Виктория… Маруся редко называла ее так, по-взрослому, чаще ласково – Викуля, Викушка… А полным именем величала, только когда сердилась. Сейчас Маруся отчего-то на нее сердилась. Наверное, так и не простила, что Вика сбежала в столицу и ни разу не приехала ее навестить. Чувство стыда заныло в душе, Вика заплакала – тихо, беззвучно. Когда умерла мама, Маруся взяла Вику к себе, воспитала. Тетки родные не взяли, а она – взяла, по сути, посторонний человек, помощница матери по хозяйству, деревенщина необразованная. Вика ее стеснялась: простое лицо, курносая, глаза большие, веселые, тугая русая коса уложена вокруг головы, рост под два метра, широкая в кости, рабочие руки, голос громкий, говорок, смех во всю Ивановскую, словечки заковыристые, комментарии – ко всему на свете, нелепая одежда. Вика как-то фильм посмотрела про Фросю Бурлакову, певицу. Маруся на Фросю была очень похожа, только крупнее почти вдвое. А стеснялась потому, что дурой была, как сейчас модно говорить – снобкой. Сама-то Вика в городе с пеленок росла, в благополучии материальном, со всеми удобствами. А Маруся – в деревне. В город она подалась не ради лучшей жизни: от позора убежала. Замуж рано вышла, в восемнадцать лет, по большой любви, но не сложилось, с мужем они и года не прожили, как он изменять ей стал прилюдно, а после и вовсе ушел к ее лучшей подруге. Душу закрутила горькая обида, Маруся собрала узелок и уехала. Тяжело ей было пережить предательство. Так и попала к ним в дом помощницей по хозяйству.

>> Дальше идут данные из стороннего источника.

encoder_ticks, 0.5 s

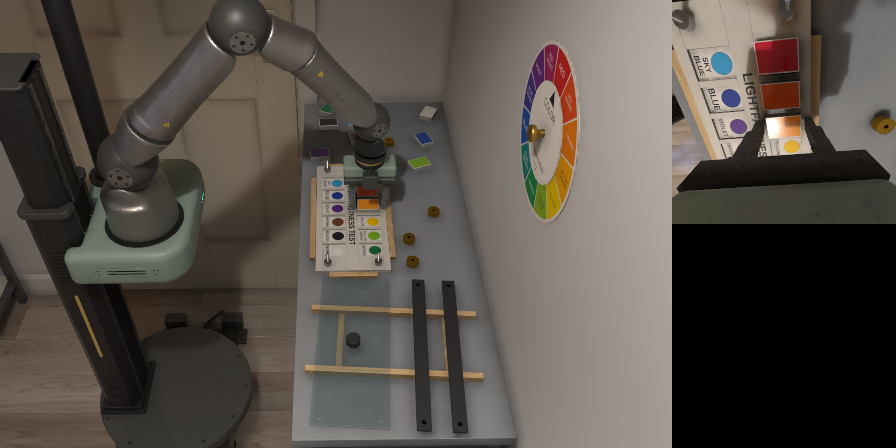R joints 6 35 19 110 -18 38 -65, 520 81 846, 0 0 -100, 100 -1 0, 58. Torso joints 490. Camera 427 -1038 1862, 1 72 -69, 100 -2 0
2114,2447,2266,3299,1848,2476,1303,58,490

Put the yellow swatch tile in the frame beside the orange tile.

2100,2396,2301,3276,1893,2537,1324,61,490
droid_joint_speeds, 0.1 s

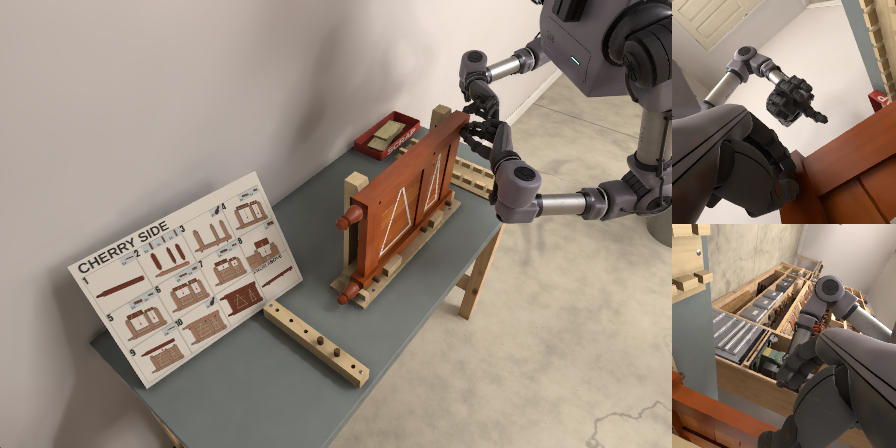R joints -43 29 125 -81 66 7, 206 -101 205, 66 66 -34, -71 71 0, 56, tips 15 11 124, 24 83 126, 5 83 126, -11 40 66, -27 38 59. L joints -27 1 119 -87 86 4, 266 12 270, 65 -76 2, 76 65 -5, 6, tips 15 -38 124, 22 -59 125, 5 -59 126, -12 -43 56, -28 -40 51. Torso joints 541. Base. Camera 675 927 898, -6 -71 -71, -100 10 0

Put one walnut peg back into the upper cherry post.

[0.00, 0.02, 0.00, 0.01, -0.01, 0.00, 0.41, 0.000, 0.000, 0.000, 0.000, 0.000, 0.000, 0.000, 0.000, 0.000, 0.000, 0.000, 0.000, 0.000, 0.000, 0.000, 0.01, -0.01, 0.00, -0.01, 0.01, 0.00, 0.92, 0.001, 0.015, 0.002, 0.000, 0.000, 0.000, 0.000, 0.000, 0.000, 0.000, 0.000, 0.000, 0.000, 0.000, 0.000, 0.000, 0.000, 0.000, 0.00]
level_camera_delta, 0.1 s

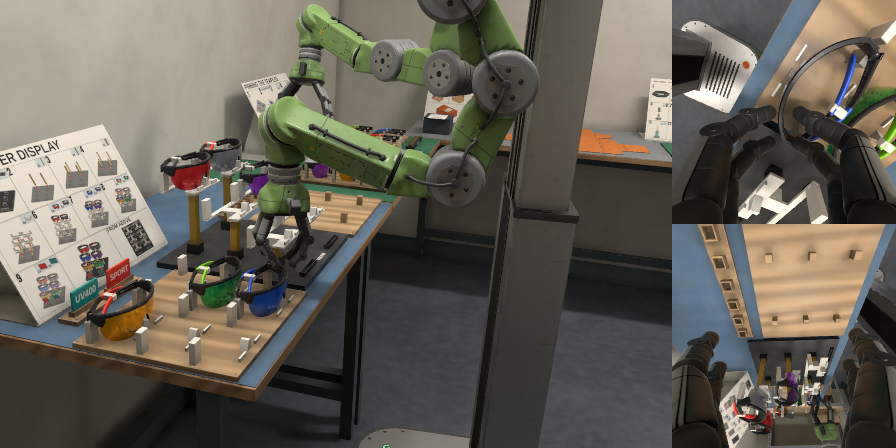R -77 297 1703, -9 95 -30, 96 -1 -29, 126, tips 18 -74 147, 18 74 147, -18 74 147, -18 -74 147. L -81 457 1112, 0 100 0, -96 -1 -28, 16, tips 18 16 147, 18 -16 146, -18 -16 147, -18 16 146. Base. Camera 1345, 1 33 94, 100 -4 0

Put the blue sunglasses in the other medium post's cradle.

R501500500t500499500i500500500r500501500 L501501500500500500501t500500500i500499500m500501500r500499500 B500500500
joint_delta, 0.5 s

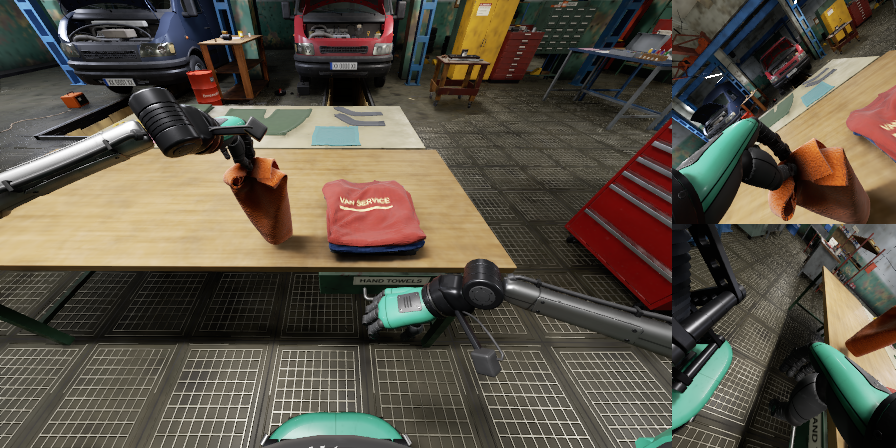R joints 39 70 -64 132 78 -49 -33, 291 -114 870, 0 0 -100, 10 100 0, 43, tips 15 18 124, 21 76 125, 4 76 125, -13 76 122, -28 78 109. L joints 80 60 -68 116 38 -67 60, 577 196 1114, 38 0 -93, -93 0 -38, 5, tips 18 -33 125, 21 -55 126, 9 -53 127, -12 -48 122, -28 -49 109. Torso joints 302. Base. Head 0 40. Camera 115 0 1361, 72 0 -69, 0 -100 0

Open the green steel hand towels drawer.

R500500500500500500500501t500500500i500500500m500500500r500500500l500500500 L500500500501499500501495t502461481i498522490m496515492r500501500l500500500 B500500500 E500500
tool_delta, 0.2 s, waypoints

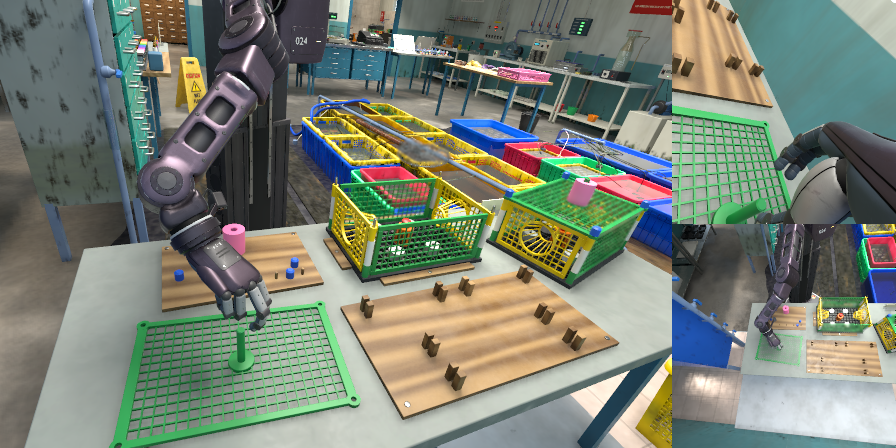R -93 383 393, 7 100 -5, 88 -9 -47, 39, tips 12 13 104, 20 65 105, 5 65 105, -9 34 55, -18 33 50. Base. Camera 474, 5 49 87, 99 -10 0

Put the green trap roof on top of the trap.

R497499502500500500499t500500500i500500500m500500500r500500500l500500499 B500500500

Тетки шептались, что Маруся из-за корысти Вику взяла, ведь ей было на тот момент всего двадцать три года. Поверить не могли, что молодая женщина на себя такую обузу навесила добровольно. Но Вика знала: вовсе не из-за корысти Маруся так поступила. Зачем иначе она тогда ее в деревню увезла из города, в свой дом, без канализации и водопровода, подальше от склок и сплетен? Просто Маруся любила ее и маму любила, а тетки – нет. Завидовали. Сначала, что мама Викина замуж вышла удачно, хотя она сестрам помогала. После зубоскалили, что она молодой вдовой осталась, при деньгах и свободе. А Маруся не завидовала, знала, какой ценой все это маме доставалось. Отец негодяем был порядочным, на людях – приличный дяденька, в администрации города – не последний человек, а дома – тиран. Вика отца помнила смутно, погиб он, когда ей пять лет исполнилось, на машине разбился. Мама ненадолго его пережила, всего на три года, но ее Вика помнила хорошо. Все помнила, даже морщинки и родинки на ее лице. Как умирала мама, Вика тоже не забыла. Тяжело она умирала, сильно мучилась. Сначала в душной больнице, потом дома, в соседней комнате, пропахшей лекарствами и мочой. Помнила Вика и цветок, стоявший в маминой комнате на подоконнике, красивый такой. Мама очень его любила. Он заболел вместе с мамой, а после ее смерти и вовсе захирел. Маруся пересадила его на мамину могилку, и он ожил. Это было как чудо! Маруся привела ее на кладбище, показала Вике цветок и сказала, что плакать по маме больше нельзя, потому что ей хорошо. Вика поверила и старалась больше не плакать, иногда только, когда никто не видел.